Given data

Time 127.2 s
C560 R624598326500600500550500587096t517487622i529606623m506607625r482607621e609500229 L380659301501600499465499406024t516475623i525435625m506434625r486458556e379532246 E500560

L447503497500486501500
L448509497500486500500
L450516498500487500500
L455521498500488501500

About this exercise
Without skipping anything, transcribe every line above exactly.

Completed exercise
Time 127.2 s
C560 R624598326500600500550500587096t517487622i529606623m506607625r482607621e609500229 L380659301501600499465499406024t516475623i525435625m506434625r486458556e379532246 E500560

L447503497500486501500
L448509497500486500500
L450516498500487500500
L455521498500488501500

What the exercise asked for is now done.